Una de las creaciones más famosas de El Farallón es el Jurel estilo Caguama, considerado uno de los platillos más tradicionales que prepara su tío.

La chef creativa de El Farallón asegura que encuentra su inspiración en su viajes, donde prueba todo lo que halla en mercados, restaurantes callejeros, y elige lo que me gusta a ella.

“Primero lo preparo para mí y después decido si es para El Farallón. También hago investigaciones, cómo se prepara una salsa o platillo, me voy a la receta original y veo cómo lo puedo explotar dándole el toque regional”, detalla.

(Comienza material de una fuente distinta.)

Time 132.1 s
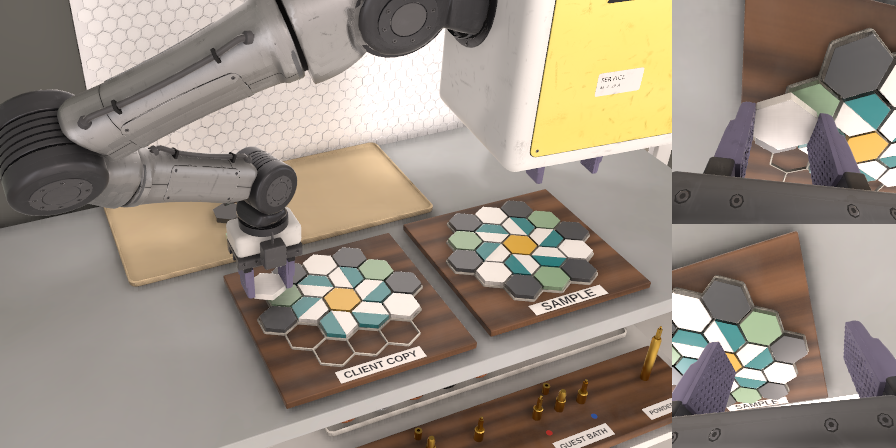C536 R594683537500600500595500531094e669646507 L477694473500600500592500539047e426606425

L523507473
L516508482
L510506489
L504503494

Irma Tarín se encarga de supervisar las cocinas tanto de Los Mochis, como de Culiacán y Hermosillo

“Es mi principal labor ahorita. Yo pensaba que me había equivocado de carrera cuando estudié psicología organizacional, dije ‘Uy, hubiera estudiado chef, ya vi que esto era lo que me gustaba’, pero cuando llegué a trabajar aquí, si te soy bien honesta, hay días que las técnicas culinarias no las uso tanto como lo que aprendí sobre el manejo de los recursos humanos porque es un rollo manejar gente y en la industria del restaurante es muy peculiar en ese sentido, este tema”

¿A qué sabe Sinaloa?

Para Irma Tarín, Sinaloa sabe a gente trabajadora. “Yo creo que el sinaloense es muy trabajador y eso hace que Sinaloa sepa rico, porque sabe a mar, sabe ácido, sabe a limón, nos gusta mucho el limón a los sinaloenses; sabe a calidez, a casa sabe a muchas cosas”.